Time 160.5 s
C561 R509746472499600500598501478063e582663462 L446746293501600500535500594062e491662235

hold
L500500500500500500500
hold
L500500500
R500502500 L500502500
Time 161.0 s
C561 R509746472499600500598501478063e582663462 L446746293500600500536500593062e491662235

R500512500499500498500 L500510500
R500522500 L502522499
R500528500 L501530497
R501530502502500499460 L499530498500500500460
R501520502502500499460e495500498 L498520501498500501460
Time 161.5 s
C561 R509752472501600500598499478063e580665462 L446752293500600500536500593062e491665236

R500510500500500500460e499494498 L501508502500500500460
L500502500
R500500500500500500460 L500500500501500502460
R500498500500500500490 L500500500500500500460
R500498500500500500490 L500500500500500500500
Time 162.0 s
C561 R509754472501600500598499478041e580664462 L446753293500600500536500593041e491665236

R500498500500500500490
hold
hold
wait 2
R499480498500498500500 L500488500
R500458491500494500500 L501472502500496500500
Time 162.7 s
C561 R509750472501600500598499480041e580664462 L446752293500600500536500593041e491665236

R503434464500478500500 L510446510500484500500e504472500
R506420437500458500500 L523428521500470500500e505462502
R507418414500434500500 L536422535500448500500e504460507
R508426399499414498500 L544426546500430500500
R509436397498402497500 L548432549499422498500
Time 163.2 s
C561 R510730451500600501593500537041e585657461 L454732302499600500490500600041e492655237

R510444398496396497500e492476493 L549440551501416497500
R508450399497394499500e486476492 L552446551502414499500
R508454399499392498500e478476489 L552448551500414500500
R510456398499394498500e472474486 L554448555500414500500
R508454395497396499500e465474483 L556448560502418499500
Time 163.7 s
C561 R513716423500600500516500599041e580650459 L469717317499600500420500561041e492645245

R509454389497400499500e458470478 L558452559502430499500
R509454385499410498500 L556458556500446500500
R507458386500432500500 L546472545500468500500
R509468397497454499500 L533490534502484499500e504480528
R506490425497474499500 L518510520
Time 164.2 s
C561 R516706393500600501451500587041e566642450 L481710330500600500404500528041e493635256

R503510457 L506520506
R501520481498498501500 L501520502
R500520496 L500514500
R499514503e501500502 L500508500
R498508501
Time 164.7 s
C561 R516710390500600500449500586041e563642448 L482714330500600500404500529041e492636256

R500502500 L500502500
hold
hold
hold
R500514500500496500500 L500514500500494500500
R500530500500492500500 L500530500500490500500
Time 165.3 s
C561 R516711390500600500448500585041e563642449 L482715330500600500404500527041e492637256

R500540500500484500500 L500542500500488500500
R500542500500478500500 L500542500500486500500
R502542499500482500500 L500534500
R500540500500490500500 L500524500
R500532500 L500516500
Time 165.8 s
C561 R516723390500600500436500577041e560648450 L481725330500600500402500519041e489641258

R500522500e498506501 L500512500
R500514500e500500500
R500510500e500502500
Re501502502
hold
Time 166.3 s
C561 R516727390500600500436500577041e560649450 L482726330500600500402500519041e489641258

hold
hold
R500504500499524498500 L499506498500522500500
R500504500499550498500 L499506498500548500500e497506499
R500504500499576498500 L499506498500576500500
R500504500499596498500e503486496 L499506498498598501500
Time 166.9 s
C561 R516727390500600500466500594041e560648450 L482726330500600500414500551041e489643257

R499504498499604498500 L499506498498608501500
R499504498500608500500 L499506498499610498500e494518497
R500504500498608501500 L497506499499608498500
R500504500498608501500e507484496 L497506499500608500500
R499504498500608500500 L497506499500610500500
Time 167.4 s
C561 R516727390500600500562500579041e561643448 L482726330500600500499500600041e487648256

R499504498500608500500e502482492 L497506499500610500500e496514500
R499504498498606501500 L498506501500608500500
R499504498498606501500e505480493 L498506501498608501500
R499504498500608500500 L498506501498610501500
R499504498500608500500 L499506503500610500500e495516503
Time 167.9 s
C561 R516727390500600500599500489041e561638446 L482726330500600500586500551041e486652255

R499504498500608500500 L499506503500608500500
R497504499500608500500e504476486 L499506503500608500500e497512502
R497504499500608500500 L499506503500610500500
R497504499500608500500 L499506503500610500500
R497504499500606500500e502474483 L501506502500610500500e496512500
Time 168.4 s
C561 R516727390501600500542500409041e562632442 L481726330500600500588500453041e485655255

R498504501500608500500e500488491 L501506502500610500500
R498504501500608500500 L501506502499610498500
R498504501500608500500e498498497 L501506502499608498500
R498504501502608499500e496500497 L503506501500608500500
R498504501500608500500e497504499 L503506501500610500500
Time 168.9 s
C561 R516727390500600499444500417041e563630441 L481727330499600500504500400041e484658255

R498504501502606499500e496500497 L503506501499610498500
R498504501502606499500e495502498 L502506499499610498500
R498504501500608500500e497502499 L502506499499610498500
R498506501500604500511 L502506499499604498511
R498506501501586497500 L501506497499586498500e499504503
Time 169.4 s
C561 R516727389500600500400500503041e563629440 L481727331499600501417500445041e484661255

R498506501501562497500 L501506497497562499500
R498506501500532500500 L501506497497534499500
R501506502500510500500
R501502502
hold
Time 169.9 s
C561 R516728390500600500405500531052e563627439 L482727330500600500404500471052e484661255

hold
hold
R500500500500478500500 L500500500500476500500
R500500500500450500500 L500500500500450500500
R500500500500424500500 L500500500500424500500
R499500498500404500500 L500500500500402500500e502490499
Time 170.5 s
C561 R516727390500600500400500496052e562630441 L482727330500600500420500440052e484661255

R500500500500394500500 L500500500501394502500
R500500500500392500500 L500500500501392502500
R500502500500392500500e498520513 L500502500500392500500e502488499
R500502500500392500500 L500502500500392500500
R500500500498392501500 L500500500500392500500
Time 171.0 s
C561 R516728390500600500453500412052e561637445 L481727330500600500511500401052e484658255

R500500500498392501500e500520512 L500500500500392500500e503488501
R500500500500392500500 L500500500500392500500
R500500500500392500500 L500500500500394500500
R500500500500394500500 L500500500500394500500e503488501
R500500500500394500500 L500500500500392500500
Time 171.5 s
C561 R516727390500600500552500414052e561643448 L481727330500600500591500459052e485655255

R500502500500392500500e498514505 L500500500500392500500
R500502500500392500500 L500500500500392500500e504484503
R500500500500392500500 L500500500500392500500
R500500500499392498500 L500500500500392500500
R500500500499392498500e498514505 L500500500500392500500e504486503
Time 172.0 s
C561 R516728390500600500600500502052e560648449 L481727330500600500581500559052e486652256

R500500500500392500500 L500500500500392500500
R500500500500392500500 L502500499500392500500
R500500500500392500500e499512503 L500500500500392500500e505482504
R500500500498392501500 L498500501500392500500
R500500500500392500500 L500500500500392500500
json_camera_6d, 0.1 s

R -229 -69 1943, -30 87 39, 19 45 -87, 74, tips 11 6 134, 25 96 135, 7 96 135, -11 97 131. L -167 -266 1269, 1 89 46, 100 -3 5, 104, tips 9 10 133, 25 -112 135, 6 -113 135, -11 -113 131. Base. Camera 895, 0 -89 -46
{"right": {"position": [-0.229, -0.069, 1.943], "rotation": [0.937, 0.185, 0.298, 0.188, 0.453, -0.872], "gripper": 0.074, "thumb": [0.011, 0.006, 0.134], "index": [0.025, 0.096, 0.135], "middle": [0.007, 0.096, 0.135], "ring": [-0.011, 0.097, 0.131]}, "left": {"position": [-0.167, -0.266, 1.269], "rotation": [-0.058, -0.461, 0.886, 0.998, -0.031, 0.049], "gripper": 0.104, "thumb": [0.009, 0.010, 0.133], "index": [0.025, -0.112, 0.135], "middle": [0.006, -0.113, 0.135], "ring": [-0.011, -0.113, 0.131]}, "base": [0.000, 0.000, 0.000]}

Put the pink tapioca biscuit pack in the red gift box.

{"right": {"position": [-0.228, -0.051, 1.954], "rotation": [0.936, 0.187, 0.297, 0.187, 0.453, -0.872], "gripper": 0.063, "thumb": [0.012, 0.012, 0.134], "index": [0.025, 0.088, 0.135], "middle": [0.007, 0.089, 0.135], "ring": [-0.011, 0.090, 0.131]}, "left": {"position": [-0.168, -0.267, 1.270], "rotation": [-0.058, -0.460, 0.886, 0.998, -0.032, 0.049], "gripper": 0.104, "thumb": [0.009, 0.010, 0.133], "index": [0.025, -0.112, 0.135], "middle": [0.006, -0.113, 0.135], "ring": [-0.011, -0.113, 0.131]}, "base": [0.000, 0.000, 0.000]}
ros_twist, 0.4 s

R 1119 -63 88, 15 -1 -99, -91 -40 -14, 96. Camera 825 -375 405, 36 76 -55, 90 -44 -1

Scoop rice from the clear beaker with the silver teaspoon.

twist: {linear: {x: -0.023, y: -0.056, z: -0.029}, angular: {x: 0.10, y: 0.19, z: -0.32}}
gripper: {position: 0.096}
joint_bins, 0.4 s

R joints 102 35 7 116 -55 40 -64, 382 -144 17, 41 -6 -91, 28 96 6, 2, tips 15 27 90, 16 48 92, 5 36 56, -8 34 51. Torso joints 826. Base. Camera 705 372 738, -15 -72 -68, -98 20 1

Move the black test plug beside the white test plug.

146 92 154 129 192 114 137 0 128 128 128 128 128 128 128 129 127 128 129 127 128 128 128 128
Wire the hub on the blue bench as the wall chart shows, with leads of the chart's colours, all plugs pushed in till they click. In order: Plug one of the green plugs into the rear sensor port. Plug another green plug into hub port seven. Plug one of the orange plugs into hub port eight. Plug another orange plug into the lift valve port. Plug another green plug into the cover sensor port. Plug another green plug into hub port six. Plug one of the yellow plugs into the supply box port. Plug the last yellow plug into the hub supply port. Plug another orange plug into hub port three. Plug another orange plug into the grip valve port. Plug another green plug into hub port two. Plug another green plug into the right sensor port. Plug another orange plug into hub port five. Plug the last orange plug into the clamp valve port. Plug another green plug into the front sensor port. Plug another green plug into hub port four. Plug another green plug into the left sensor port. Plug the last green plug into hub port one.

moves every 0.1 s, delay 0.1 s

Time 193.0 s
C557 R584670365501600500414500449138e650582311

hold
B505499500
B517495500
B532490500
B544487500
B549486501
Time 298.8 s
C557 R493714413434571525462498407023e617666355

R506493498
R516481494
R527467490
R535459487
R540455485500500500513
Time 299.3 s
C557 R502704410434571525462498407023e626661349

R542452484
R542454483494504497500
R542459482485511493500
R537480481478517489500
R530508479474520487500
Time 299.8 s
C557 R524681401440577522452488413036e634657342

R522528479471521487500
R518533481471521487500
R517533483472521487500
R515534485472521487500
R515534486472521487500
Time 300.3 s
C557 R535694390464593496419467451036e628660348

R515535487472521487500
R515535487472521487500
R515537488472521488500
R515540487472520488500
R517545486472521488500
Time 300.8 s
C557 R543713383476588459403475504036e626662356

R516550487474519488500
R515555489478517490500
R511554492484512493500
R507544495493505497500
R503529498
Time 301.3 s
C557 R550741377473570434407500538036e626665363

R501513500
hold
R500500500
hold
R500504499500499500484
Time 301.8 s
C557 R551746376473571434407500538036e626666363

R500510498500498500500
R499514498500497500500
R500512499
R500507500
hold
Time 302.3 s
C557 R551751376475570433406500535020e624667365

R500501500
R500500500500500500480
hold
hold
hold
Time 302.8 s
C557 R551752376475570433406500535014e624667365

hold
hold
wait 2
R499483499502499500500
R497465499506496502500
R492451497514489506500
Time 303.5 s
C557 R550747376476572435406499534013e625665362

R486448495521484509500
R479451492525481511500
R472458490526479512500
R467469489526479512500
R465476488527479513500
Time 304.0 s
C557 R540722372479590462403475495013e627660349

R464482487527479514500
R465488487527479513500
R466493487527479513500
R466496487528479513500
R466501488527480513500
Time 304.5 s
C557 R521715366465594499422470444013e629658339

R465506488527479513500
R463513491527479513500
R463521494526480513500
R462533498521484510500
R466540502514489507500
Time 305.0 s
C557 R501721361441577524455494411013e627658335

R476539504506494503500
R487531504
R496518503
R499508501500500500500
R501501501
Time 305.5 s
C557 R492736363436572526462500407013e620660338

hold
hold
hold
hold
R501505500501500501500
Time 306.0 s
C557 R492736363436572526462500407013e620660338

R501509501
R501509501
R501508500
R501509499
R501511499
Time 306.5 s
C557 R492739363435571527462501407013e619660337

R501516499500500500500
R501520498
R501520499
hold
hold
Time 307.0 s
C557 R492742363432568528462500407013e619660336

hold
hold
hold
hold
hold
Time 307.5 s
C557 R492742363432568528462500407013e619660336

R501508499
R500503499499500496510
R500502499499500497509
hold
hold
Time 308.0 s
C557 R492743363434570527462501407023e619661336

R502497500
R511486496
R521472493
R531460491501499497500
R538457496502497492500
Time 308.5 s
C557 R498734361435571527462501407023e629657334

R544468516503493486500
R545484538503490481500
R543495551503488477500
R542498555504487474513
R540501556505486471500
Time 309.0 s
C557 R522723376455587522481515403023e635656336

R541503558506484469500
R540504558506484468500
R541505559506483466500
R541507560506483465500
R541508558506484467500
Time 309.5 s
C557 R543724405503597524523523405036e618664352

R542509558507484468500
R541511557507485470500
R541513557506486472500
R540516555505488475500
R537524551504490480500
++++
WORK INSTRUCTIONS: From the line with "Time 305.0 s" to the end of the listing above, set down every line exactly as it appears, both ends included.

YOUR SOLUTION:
Time 305.0 s
C557 R501721361441577524455494411013e627658335

R476539504506494503500
R487531504
R496518503
R499508501500500500500
R501501501
Time 305.5 s
C557 R492736363436572526462500407013e620660338

hold
hold
hold
hold
R501505500501500501500
Time 306.0 s
C557 R492736363436572526462500407013e620660338

R501509501
R501509501
R501508500
R501509499
R501511499
Time 306.5 s
C557 R492739363435571527462501407013e619660337

R501516499500500500500
R501520498
R501520499
hold
hold
Time 307.0 s
C557 R492742363432568528462500407013e619660336

hold
hold
hold
hold
hold
Time 307.5 s
C557 R492742363432568528462500407013e619660336

R501508499
R500503499499500496510
R500502499499500497509
hold
hold
Time 308.0 s
C557 R492743363434570527462501407023e619661336

R502497500
R511486496
R521472493
R531460491501499497500
R538457496502497492500
Time 308.5 s
C557 R498734361435571527462501407023e629657334

R544468516503493486500
R545484538503490481500
R543495551503488477500
R542498555504487474513
R540501556505486471500
Time 309.0 s
C557 R522723376455587522481515403023e635656336

R541503558506484469500
R540504558506484468500
R541505559506483466500
R541507560506483465500
R541508558506484467500
Time 309.5 s
C557 R543724405503597524523523405036e618664352

R542509558507484468500
R541511557507485470500
R541513557506486472500
R540516555505488475500
R537524551504490480500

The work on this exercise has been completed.